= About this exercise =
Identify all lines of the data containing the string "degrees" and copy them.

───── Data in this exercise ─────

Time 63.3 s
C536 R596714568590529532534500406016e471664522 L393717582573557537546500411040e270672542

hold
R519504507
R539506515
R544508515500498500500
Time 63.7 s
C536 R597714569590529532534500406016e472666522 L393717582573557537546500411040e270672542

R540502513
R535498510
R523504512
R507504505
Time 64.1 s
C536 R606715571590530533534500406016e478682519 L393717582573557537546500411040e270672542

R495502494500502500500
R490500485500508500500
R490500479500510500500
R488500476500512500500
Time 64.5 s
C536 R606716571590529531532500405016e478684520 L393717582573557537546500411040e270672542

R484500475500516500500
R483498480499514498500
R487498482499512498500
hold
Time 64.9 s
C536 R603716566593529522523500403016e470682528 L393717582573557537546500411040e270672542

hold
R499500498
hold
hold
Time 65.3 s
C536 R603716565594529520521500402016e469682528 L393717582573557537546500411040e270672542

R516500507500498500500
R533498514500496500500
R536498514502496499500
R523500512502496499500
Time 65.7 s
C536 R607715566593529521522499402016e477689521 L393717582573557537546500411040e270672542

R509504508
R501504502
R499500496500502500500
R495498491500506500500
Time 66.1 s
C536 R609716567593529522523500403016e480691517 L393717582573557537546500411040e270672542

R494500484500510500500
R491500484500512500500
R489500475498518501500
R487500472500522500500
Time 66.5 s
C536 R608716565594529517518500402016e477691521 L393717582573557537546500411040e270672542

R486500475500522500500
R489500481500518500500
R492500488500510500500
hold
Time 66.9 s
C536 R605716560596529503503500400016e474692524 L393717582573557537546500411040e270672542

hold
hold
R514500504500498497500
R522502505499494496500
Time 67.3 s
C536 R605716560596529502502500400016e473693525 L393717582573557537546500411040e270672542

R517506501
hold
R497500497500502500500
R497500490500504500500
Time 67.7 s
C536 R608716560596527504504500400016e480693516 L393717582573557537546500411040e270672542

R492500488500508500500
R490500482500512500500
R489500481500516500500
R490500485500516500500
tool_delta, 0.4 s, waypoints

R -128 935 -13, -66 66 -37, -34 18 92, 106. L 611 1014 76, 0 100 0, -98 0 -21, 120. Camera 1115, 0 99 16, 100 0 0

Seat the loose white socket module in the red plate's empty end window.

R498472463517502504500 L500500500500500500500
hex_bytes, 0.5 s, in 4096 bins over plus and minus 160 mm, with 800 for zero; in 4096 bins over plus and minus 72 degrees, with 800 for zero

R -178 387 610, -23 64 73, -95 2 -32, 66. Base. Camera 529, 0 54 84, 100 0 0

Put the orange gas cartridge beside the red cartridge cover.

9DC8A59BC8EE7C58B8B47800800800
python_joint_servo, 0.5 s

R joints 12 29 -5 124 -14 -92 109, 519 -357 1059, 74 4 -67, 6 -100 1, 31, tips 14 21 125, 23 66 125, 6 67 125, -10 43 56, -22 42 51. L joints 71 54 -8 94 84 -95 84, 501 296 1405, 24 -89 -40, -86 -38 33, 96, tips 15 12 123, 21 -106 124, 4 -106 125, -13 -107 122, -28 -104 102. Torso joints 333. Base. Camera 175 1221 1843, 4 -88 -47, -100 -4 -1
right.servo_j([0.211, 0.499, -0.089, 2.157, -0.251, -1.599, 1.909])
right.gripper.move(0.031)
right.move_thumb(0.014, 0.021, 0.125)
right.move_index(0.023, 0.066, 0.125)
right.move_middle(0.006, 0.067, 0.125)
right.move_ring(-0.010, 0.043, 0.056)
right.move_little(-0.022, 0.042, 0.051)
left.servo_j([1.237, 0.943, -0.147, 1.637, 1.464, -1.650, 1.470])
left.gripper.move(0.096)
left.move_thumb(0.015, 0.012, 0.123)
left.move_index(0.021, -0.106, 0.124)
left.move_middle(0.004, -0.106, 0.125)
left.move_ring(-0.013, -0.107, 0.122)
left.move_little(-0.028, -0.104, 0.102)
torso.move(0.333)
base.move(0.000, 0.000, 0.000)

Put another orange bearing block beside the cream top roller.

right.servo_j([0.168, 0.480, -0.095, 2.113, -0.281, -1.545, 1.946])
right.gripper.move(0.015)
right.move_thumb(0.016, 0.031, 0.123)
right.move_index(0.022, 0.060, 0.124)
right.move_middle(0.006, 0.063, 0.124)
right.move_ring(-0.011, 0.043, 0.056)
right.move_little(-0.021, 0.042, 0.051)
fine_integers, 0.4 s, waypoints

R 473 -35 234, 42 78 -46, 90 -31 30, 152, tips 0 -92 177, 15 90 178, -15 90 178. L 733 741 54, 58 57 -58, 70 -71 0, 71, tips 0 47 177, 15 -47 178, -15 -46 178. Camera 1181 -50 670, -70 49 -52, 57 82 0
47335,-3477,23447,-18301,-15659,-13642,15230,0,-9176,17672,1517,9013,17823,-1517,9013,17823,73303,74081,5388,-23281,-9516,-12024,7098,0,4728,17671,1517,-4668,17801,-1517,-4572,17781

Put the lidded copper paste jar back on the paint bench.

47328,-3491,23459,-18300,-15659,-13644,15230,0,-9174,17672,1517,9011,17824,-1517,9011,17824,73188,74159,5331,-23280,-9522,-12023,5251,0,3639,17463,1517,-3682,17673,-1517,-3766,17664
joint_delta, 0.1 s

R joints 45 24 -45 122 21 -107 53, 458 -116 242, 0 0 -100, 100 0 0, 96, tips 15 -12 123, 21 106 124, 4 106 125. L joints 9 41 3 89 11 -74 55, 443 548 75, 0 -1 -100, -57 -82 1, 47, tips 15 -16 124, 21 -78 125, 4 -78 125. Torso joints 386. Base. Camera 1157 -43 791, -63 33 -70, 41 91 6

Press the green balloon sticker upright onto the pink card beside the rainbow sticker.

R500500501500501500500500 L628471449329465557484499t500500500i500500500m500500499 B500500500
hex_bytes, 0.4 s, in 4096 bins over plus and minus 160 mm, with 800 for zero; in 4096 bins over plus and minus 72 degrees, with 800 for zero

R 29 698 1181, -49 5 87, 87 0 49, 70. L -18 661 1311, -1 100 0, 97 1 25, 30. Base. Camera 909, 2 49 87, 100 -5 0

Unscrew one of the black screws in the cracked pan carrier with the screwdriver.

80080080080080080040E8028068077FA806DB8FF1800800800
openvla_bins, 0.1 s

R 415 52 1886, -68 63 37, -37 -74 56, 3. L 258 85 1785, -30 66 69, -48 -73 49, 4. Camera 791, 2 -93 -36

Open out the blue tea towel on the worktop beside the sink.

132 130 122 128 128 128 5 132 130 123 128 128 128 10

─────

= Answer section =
hex_bytes, 0.5 s, in 4096 bins over plus and minus 160 mm, with 800 for zero; in 4096 bins over plus and minus 72 degrees, with 800 for zero
hex_bytes, 0.4 s, in 4096 bins over plus and minus 160 mm, with 800 for zero; in 4096 bins over plus and minus 72 degrees, with 800 for zero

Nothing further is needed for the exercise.